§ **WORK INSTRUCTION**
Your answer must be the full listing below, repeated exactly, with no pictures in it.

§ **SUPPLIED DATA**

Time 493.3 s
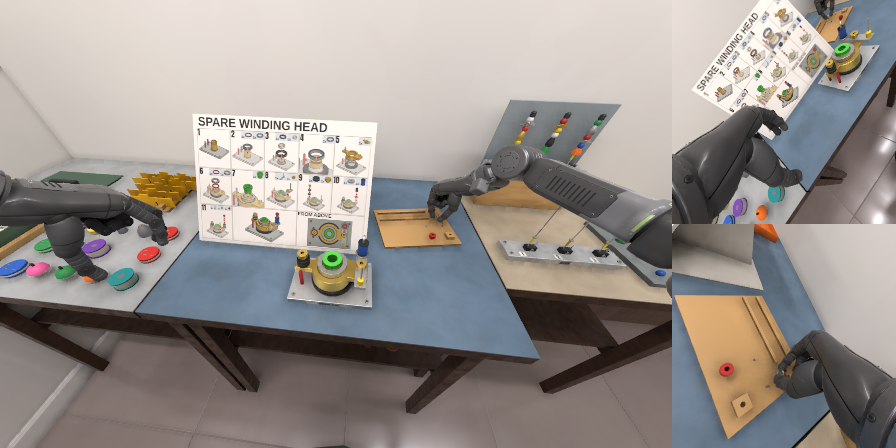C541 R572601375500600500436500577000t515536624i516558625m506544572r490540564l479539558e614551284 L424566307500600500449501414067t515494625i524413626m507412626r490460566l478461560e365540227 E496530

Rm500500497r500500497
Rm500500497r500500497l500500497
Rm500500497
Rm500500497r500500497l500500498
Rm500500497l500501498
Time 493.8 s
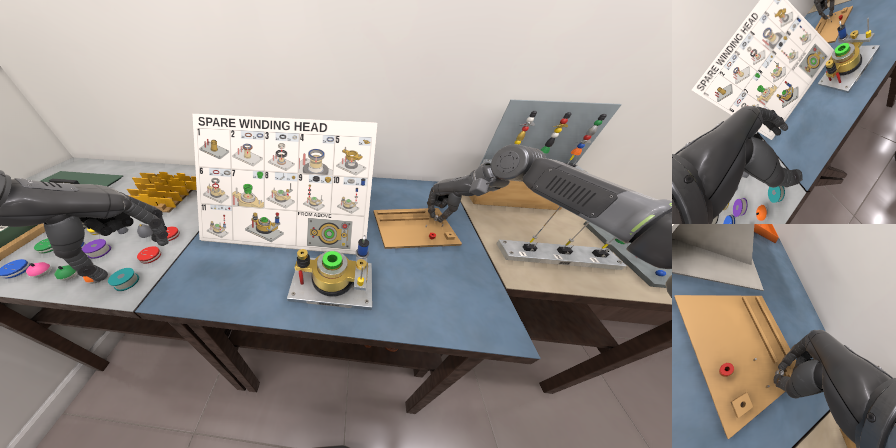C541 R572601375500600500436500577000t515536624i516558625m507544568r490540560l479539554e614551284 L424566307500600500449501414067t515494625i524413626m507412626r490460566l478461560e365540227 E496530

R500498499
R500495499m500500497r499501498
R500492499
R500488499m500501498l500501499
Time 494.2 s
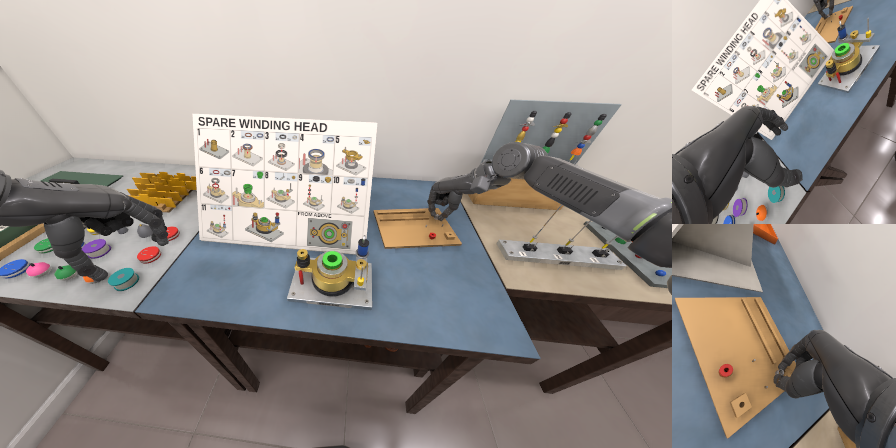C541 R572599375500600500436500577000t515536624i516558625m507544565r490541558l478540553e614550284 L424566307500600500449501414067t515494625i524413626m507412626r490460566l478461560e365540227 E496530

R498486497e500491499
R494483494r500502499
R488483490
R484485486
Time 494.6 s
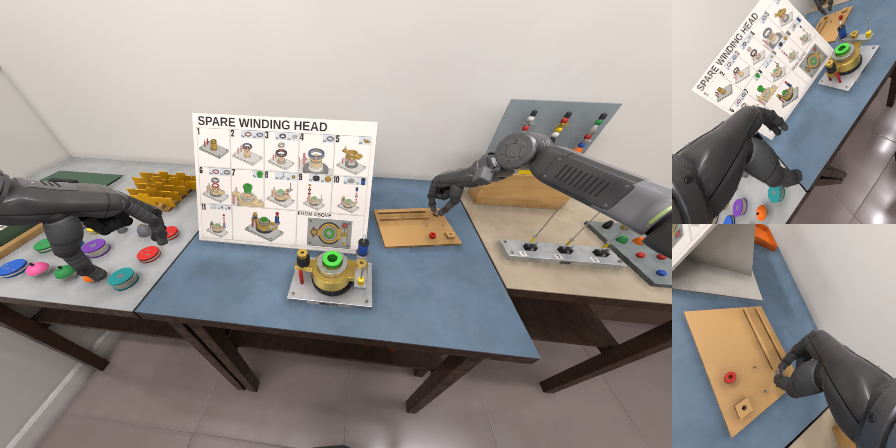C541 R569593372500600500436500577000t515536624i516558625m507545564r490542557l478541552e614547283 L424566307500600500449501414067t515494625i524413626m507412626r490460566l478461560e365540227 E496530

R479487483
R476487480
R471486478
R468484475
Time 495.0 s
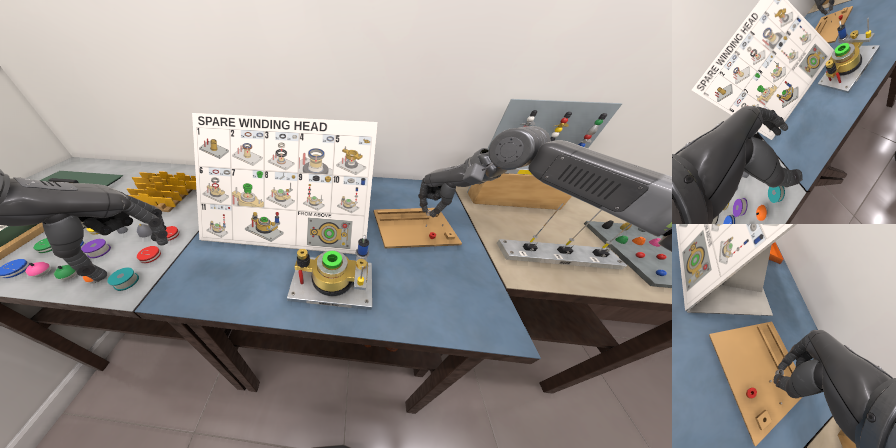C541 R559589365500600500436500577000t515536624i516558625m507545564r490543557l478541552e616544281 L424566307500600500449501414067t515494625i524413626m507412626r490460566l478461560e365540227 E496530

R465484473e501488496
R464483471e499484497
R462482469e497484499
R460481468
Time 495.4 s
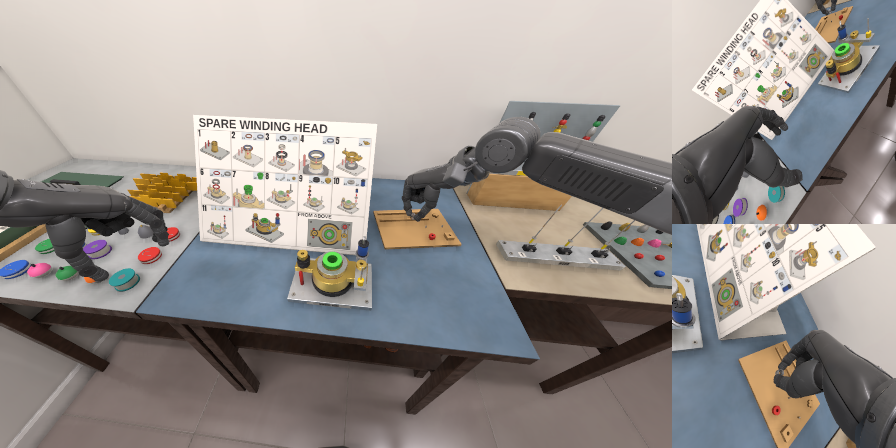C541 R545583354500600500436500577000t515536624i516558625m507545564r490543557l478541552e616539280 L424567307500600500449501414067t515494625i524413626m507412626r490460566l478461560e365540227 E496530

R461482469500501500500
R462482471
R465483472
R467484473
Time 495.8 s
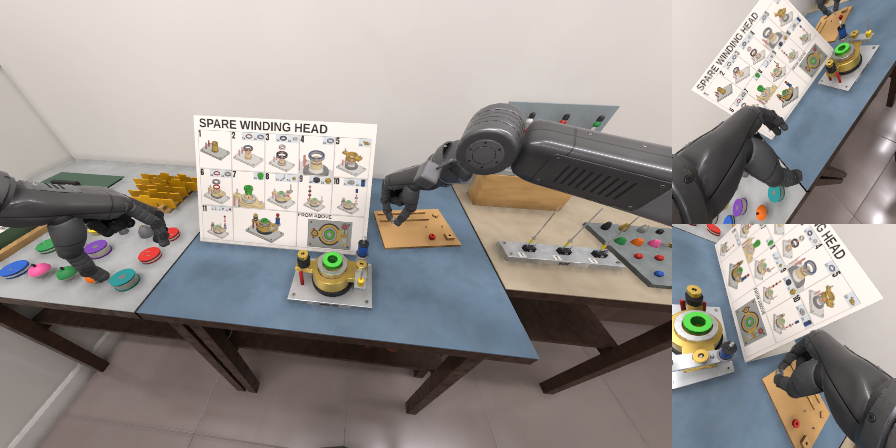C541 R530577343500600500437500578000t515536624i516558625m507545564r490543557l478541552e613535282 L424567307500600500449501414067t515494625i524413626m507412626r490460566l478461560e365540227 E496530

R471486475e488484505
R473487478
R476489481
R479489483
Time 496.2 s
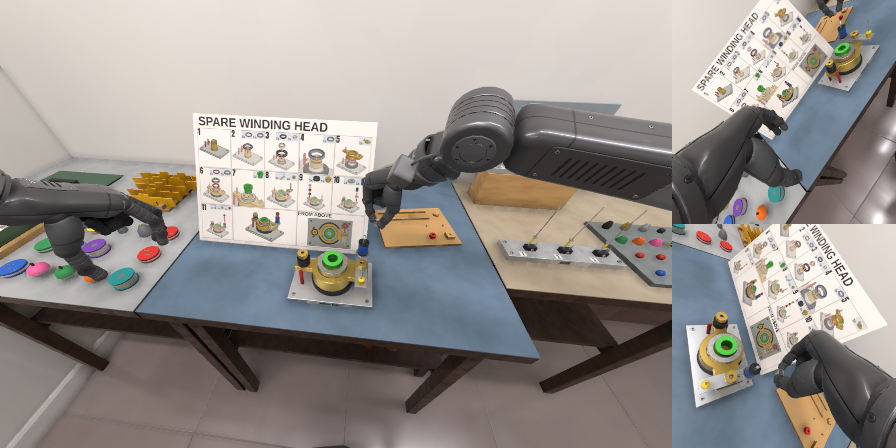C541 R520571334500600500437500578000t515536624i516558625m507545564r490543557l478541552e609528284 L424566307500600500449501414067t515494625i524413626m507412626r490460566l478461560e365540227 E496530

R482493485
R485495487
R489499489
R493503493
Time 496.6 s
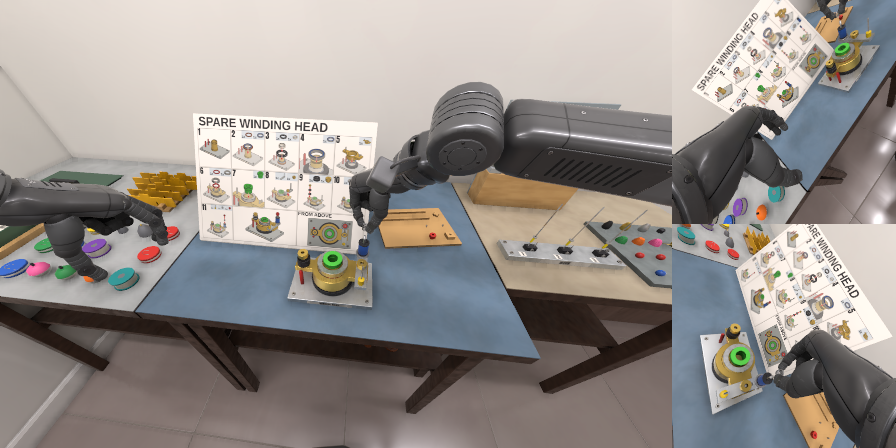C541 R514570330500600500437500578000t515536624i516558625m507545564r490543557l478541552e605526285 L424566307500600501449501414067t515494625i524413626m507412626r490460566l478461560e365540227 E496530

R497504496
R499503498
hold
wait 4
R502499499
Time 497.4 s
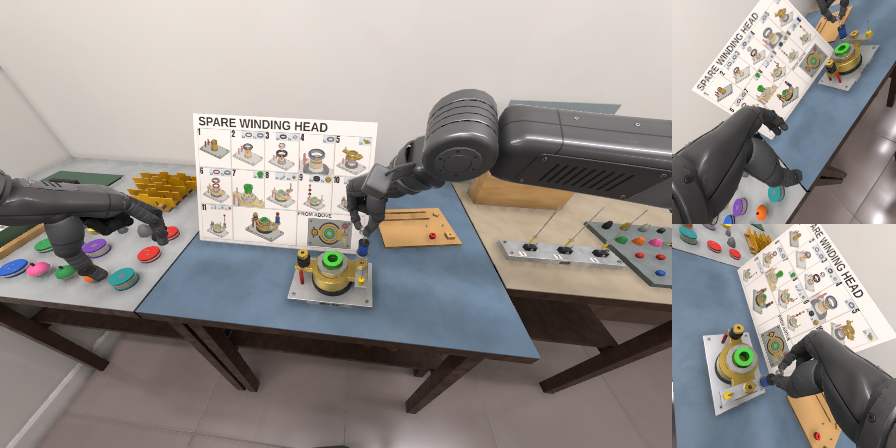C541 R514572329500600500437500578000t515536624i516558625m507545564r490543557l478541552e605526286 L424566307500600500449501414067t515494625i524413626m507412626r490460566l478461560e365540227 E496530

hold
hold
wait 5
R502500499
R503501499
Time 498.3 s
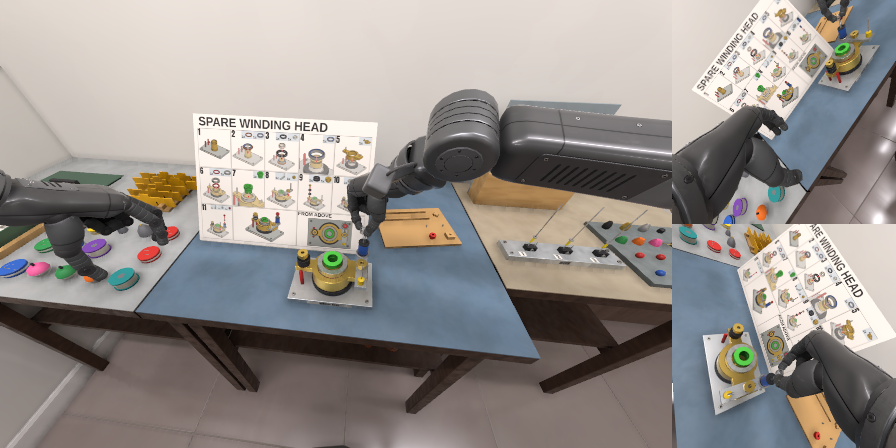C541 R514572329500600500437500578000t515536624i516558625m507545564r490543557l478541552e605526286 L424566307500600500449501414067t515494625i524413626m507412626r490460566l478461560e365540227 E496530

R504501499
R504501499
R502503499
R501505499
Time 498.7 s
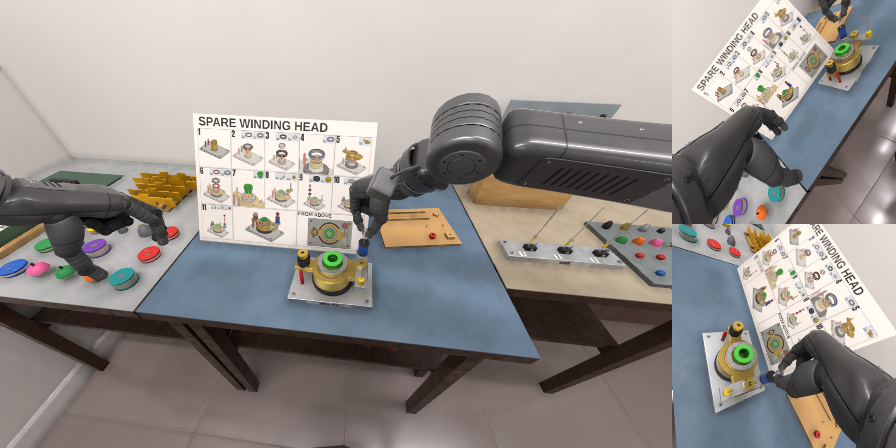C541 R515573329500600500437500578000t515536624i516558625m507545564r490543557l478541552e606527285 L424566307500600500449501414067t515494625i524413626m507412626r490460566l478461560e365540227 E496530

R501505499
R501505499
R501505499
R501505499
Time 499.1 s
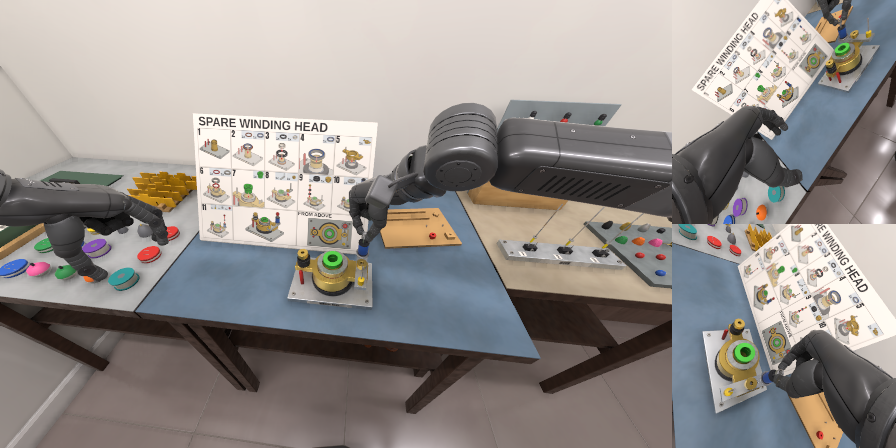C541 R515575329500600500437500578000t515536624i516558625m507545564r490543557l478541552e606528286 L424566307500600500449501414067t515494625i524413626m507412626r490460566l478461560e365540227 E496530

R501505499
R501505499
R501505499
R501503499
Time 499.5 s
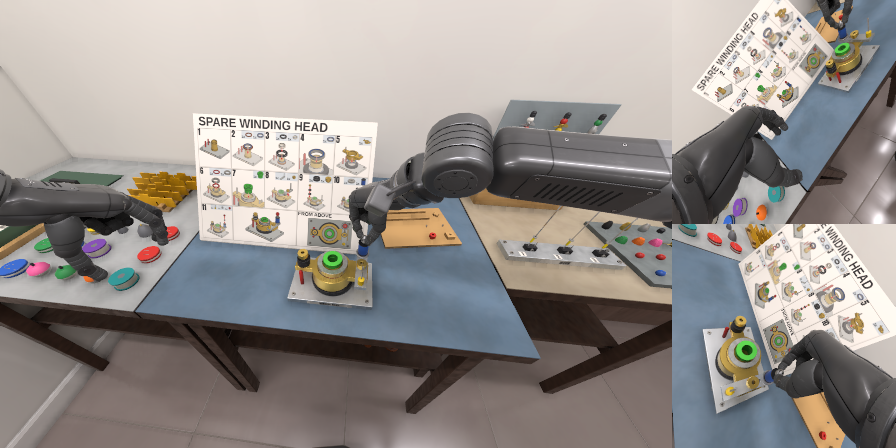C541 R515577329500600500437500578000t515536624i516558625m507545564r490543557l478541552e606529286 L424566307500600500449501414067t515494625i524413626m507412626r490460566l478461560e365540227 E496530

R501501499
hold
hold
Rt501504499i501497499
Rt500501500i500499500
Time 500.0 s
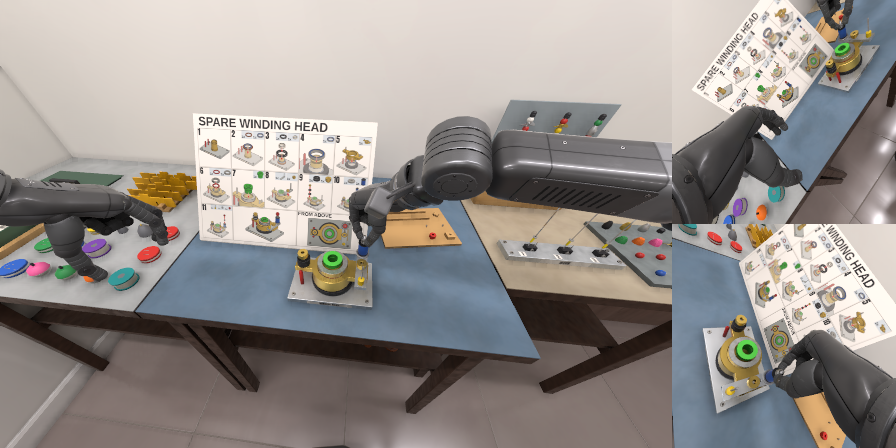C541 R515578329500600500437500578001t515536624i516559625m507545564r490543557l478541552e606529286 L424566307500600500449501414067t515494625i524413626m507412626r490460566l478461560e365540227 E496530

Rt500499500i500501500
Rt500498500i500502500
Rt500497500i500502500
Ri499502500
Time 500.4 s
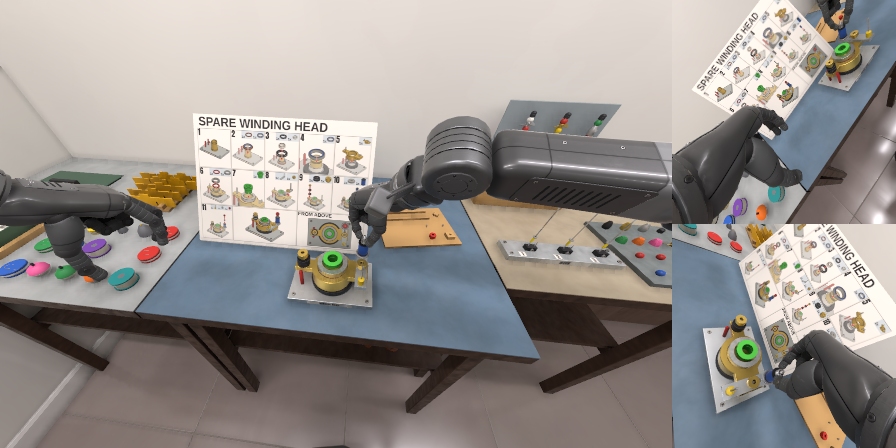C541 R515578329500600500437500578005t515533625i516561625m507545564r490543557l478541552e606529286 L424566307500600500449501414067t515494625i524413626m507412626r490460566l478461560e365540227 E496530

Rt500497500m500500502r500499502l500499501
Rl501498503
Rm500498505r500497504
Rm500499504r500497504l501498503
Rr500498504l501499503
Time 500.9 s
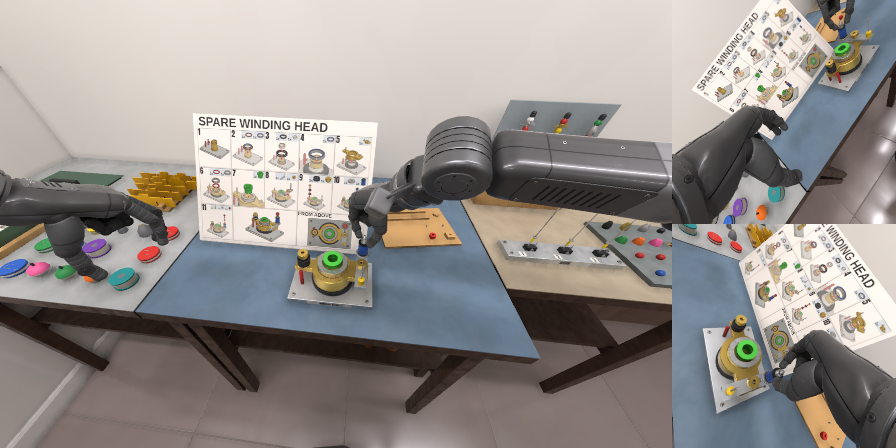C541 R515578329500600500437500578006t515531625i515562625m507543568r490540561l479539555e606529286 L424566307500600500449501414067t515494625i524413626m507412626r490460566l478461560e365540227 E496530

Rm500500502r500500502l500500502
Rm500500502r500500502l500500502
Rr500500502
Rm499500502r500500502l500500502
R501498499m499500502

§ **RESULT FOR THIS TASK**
Time 493.3 s
C541 R572601375500600500436500577000t515536624i516558625m506544572r490540564l479539558e614551284 L424566307500600500449501414067t515494625i524413626m507412626r490460566l478461560e365540227 E496530

Rm500500497r500500497
Rm500500497r500500497l500500497
Rm500500497
Rm500500497r500500497l500500498
Rm500500497l500501498
Time 493.8 s
C541 R572601375500600500436500577000t515536624i516558625m507544568r490540560l479539554e614551284 L424566307500600500449501414067t515494625i524413626m507412626r490460566l478461560e365540227 E496530

R500498499
R500495499m500500497r499501498
R500492499
R500488499m500501498l500501499
Time 494.2 s
C541 R572599375500600500436500577000t515536624i516558625m507544565r490541558l478540553e614550284 L424566307500600500449501414067t515494625i524413626m507412626r490460566l478461560e365540227 E496530

R498486497e500491499
R494483494r500502499
R488483490
R484485486
Time 494.6 s
C541 R569593372500600500436500577000t515536624i516558625m507545564r490542557l478541552e614547283 L424566307500600500449501414067t515494625i524413626m507412626r490460566l478461560e365540227 E496530

R479487483
R476487480
R471486478
R468484475
Time 495.0 s
C541 R559589365500600500436500577000t515536624i516558625m507545564r490543557l478541552e616544281 L424566307500600500449501414067t515494625i524413626m507412626r490460566l478461560e365540227 E496530

R465484473e501488496
R464483471e499484497
R462482469e497484499
R460481468
Time 495.4 s
C541 R545583354500600500436500577000t515536624i516558625m507545564r490543557l478541552e616539280 L424567307500600500449501414067t515494625i524413626m507412626r490460566l478461560e365540227 E496530

R461482469500501500500
R462482471
R465483472
R467484473
Time 495.8 s
C541 R530577343500600500437500578000t515536624i516558625m507545564r490543557l478541552e613535282 L424567307500600500449501414067t515494625i524413626m507412626r490460566l478461560e365540227 E496530

R471486475e488484505
R473487478
R476489481
R479489483
Time 496.2 s
C541 R520571334500600500437500578000t515536624i516558625m507545564r490543557l478541552e609528284 L424566307500600500449501414067t515494625i524413626m507412626r490460566l478461560e365540227 E496530

R482493485
R485495487
R489499489
R493503493
Time 496.6 s
C541 R514570330500600500437500578000t515536624i516558625m507545564r490543557l478541552e605526285 L424566307500600501449501414067t515494625i524413626m507412626r490460566l478461560e365540227 E496530

R497504496
R499503498
hold
wait 4
R502499499
Time 497.4 s
C541 R514572329500600500437500578000t515536624i516558625m507545564r490543557l478541552e605526286 L424566307500600500449501414067t515494625i524413626m507412626r490460566l478461560e365540227 E496530

hold
hold
wait 5
R502500499
R503501499
Time 498.3 s
C541 R514572329500600500437500578000t515536624i516558625m507545564r490543557l478541552e605526286 L424566307500600500449501414067t515494625i524413626m507412626r490460566l478461560e365540227 E496530

R504501499
R504501499
R502503499
R501505499
Time 498.7 s
C541 R515573329500600500437500578000t515536624i516558625m507545564r490543557l478541552e606527285 L424566307500600500449501414067t515494625i524413626m507412626r490460566l478461560e365540227 E496530

R501505499
R501505499
R501505499
R501505499
Time 499.1 s
C541 R515575329500600500437500578000t515536624i516558625m507545564r490543557l478541552e606528286 L424566307500600500449501414067t515494625i524413626m507412626r490460566l478461560e365540227 E496530

R501505499
R501505499
R501505499
R501503499
Time 499.5 s
C541 R515577329500600500437500578000t515536624i516558625m507545564r490543557l478541552e606529286 L424566307500600500449501414067t515494625i524413626m507412626r490460566l478461560e365540227 E496530

R501501499
hold
hold
Rt501504499i501497499
Rt500501500i500499500
Time 500.0 s
C541 R515578329500600500437500578001t515536624i516559625m507545564r490543557l478541552e606529286 L424566307500600500449501414067t515494625i524413626m507412626r490460566l478461560e365540227 E496530

Rt500499500i500501500
Rt500498500i500502500
Rt500497500i500502500
Ri499502500
Time 500.4 s
C541 R515578329500600500437500578005t515533625i516561625m507545564r490543557l478541552e606529286 L424566307500600500449501414067t515494625i524413626m507412626r490460566l478461560e365540227 E496530

Rt500497500m500500502r500499502l500499501
Rl501498503
Rm500498505r500497504
Rm500499504r500497504l501498503
Rr500498504l501499503
Time 500.9 s
C541 R515578329500600500437500578006t515531625i515562625m507543568r490540561l479539555e606529286 L424566307500600500449501414067t515494625i524413626m507412626r490460566l478461560e365540227 E496530

Rm500500502r500500502l500500502
Rm500500502r500500502l500500502
Rr500500502
Rm499500502r500500502l500500502
R501498499m499500502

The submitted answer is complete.